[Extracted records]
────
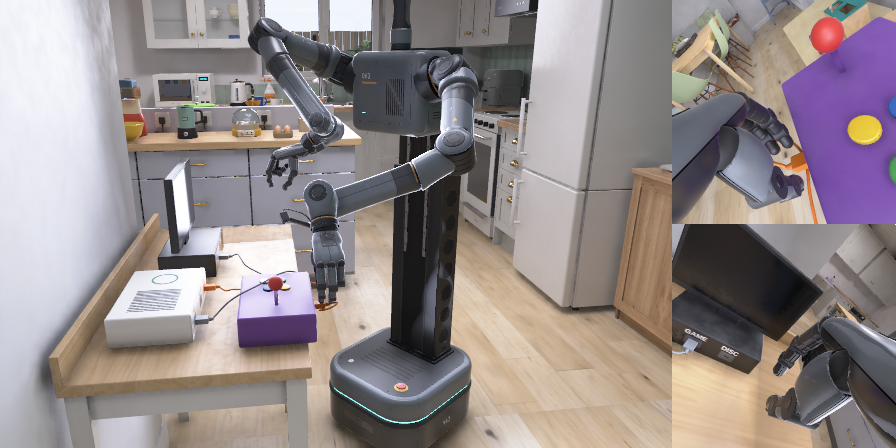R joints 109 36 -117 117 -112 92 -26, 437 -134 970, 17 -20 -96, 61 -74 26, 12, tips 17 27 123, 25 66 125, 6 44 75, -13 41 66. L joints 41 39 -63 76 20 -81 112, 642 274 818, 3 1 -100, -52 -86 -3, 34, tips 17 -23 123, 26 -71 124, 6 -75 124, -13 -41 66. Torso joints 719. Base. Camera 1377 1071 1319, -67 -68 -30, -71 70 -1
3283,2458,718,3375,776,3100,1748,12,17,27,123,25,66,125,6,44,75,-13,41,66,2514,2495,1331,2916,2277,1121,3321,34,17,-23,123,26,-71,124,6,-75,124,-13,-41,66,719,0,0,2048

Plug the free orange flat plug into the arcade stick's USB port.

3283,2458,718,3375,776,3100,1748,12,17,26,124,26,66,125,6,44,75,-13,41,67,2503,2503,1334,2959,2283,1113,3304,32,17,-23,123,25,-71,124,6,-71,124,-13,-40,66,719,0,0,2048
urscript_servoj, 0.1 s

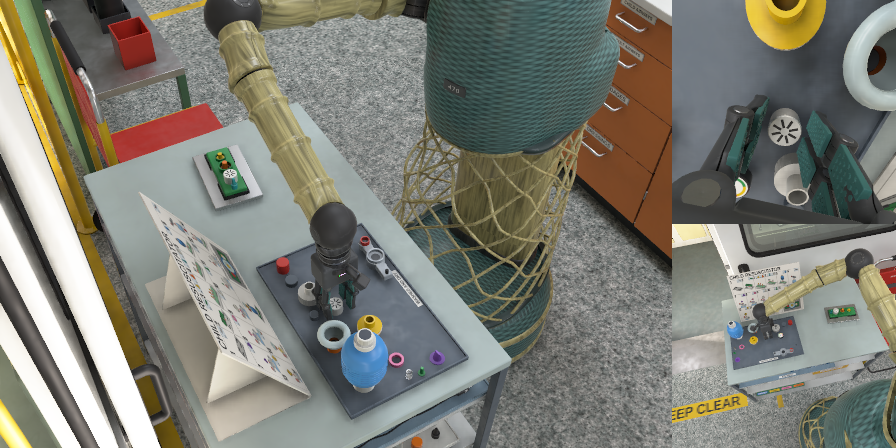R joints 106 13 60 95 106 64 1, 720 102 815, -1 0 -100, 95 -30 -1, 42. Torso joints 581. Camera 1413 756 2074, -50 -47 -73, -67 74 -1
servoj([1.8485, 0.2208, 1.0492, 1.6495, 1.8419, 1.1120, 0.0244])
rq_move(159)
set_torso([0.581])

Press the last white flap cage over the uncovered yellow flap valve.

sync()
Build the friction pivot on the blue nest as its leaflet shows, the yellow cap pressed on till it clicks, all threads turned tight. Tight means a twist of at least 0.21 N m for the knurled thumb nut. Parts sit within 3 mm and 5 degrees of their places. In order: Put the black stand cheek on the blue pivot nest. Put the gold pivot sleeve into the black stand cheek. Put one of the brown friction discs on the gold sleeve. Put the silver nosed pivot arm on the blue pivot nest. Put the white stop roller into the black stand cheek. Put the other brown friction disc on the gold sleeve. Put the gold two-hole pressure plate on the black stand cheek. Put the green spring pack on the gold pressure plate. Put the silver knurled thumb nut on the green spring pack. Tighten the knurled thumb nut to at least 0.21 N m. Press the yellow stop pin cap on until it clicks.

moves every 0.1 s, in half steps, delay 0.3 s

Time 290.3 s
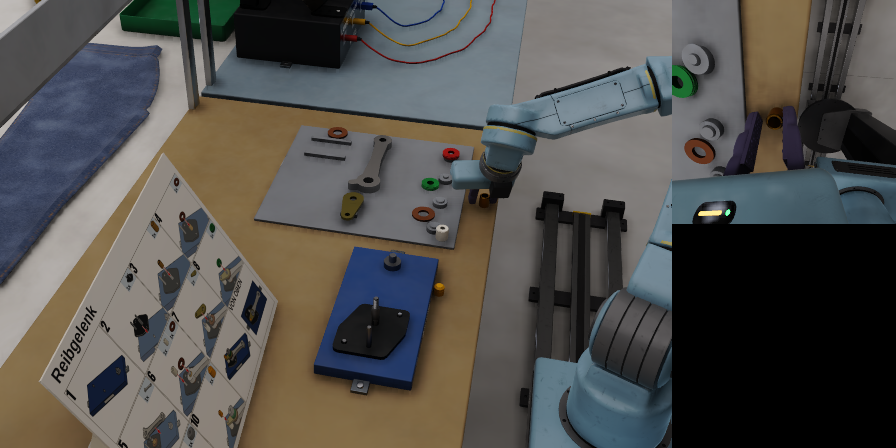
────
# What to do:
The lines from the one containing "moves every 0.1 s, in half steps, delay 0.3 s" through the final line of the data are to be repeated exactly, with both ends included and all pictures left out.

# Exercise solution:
moves every 0.1 s, in half steps, delay 0.3 s

Time 290.3 s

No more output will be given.